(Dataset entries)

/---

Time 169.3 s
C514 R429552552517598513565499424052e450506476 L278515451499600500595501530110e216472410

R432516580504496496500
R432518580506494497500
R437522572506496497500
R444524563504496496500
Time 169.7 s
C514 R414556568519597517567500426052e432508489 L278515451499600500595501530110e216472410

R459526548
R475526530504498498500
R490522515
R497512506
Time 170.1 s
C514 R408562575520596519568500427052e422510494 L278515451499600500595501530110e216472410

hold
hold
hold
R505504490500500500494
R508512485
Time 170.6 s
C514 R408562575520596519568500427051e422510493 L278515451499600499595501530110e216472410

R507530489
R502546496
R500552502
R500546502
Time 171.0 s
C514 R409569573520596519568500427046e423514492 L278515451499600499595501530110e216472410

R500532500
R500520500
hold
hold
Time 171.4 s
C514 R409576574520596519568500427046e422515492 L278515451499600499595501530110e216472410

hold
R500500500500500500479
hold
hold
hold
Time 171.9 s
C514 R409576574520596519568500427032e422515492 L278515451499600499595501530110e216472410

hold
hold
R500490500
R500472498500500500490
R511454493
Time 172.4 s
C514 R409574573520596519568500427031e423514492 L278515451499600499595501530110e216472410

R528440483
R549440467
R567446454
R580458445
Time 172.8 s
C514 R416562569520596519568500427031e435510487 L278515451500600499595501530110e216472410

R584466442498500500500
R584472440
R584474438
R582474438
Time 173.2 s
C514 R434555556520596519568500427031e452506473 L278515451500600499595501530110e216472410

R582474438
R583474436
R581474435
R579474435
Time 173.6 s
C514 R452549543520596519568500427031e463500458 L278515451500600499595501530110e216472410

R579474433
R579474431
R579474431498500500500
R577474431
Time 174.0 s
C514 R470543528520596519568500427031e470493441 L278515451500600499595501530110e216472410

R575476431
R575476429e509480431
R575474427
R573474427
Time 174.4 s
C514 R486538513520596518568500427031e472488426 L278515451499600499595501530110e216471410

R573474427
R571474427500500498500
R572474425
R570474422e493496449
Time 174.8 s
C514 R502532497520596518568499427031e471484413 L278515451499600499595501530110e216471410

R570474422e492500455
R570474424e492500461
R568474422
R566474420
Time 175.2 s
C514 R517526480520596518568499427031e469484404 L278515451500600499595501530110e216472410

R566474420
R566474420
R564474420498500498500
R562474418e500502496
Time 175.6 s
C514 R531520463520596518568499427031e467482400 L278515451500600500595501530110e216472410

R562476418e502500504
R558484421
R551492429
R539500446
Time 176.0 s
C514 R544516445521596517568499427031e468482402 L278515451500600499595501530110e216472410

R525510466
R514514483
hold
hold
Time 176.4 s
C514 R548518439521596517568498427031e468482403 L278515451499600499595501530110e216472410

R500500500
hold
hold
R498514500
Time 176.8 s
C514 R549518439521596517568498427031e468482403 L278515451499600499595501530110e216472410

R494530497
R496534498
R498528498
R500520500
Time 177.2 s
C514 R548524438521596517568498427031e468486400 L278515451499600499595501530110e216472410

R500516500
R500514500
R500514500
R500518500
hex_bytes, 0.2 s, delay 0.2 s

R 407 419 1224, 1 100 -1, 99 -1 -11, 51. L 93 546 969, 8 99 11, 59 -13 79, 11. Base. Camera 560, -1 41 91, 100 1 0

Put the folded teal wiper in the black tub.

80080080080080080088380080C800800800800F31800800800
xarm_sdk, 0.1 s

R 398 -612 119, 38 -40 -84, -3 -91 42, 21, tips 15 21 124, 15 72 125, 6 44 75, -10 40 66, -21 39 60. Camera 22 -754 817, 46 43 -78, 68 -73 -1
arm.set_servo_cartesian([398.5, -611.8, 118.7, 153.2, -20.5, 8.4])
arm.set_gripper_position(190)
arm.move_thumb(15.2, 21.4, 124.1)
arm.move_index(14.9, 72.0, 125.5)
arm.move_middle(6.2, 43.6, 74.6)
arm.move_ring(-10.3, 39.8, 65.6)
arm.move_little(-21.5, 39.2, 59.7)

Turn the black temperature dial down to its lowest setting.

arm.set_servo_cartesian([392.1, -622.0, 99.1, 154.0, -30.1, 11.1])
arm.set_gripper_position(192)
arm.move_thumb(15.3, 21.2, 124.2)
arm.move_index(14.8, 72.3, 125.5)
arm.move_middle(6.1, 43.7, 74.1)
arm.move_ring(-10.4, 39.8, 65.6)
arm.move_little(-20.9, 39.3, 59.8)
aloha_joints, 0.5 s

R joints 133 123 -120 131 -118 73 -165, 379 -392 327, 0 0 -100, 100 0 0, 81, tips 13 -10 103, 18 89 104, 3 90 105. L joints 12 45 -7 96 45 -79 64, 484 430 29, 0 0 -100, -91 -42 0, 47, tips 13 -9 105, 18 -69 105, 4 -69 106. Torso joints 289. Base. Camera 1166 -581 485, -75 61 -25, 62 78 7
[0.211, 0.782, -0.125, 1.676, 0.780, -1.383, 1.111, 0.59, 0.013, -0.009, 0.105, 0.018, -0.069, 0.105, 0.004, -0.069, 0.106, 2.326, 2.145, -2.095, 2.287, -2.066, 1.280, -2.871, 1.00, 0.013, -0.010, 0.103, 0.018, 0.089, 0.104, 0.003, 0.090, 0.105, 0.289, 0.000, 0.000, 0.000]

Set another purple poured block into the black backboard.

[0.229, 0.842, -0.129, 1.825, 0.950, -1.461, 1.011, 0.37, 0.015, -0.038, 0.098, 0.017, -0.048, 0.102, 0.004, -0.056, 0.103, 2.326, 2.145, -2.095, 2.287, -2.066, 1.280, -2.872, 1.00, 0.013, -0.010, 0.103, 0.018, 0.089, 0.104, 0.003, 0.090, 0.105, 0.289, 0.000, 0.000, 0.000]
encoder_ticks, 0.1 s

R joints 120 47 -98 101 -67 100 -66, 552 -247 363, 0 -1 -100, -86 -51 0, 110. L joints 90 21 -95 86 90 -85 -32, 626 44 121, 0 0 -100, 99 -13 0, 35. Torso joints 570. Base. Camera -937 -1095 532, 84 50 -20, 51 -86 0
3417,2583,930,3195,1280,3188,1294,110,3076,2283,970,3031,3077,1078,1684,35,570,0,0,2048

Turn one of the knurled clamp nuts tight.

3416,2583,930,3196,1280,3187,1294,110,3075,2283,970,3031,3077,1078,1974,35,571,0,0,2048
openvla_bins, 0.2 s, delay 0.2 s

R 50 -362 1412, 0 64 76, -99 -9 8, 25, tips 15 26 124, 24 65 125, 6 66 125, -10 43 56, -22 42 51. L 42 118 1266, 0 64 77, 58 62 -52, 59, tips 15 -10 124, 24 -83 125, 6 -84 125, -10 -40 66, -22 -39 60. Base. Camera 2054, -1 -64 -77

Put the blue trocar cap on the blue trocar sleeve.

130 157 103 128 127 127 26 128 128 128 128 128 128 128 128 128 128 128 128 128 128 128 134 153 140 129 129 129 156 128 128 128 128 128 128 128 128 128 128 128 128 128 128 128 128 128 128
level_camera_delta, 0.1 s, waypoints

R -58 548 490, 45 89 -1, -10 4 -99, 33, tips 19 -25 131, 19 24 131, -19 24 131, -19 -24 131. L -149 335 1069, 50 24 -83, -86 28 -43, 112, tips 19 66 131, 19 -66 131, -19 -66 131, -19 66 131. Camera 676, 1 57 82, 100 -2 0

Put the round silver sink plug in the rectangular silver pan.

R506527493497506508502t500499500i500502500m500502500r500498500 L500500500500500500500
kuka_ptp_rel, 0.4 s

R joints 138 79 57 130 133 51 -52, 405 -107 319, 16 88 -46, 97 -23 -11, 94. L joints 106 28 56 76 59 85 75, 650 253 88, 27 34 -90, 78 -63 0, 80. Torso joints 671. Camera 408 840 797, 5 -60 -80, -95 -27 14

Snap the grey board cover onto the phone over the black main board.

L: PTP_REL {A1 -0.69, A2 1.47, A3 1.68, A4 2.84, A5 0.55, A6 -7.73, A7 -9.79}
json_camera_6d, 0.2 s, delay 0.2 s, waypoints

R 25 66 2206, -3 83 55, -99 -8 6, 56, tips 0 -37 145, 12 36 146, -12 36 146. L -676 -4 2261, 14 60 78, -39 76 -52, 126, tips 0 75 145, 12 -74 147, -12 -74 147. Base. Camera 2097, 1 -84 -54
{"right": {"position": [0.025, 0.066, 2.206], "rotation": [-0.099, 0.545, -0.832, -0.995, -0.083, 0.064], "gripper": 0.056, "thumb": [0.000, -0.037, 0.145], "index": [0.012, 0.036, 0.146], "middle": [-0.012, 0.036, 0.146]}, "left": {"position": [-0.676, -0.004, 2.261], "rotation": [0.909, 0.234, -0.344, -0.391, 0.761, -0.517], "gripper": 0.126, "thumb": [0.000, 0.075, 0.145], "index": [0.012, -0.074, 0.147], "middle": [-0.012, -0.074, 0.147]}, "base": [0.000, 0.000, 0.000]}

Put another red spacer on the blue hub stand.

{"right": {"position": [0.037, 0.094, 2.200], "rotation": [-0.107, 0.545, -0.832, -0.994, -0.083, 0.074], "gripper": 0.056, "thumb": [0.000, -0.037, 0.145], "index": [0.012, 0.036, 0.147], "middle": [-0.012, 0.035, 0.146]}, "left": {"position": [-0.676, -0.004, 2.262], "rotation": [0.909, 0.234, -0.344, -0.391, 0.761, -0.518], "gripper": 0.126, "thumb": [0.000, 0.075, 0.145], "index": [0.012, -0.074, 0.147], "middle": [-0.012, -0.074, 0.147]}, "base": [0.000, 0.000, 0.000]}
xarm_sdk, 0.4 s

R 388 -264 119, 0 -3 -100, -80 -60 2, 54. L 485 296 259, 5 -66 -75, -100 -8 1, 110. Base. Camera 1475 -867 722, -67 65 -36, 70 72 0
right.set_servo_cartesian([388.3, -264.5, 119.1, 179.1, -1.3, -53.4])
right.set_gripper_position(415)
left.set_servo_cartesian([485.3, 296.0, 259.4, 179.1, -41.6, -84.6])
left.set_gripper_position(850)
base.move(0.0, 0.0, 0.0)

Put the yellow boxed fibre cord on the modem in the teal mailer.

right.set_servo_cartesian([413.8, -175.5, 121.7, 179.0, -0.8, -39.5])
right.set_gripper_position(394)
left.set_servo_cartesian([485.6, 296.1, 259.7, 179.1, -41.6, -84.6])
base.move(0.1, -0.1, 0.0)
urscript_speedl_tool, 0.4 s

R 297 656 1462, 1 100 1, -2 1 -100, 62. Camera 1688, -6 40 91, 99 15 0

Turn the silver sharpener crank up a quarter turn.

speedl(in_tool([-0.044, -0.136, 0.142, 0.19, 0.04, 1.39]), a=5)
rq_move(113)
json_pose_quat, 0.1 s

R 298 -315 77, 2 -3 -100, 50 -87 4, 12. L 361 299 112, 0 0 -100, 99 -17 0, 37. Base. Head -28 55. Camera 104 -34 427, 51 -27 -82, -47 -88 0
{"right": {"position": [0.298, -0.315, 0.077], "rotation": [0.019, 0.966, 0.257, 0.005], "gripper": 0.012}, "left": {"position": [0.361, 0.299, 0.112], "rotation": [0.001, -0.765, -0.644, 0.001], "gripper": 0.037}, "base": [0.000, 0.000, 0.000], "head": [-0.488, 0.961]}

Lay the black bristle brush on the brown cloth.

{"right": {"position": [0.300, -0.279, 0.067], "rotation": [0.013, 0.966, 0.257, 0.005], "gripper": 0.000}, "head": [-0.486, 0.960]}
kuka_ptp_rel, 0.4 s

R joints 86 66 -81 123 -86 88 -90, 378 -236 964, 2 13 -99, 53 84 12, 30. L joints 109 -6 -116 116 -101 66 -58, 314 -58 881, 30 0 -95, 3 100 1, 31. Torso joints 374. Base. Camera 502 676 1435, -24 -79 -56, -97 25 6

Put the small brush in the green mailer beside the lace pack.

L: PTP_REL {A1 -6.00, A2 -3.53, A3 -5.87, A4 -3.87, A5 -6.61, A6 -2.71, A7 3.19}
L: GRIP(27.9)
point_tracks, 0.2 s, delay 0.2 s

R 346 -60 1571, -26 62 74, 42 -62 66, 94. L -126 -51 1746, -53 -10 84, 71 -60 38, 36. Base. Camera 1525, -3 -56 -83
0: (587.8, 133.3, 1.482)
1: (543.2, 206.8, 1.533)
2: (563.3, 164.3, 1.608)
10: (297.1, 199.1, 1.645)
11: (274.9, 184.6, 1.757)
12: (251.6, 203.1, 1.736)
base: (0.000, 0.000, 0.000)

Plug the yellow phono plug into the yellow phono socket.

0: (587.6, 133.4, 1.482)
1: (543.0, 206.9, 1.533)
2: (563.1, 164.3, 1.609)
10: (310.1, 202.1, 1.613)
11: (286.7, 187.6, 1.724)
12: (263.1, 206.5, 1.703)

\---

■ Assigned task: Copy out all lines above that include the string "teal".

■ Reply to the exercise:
Put the folded teal wiper in the black tub.
Put the yellow boxed fibre cord on the modem in the teal mailer.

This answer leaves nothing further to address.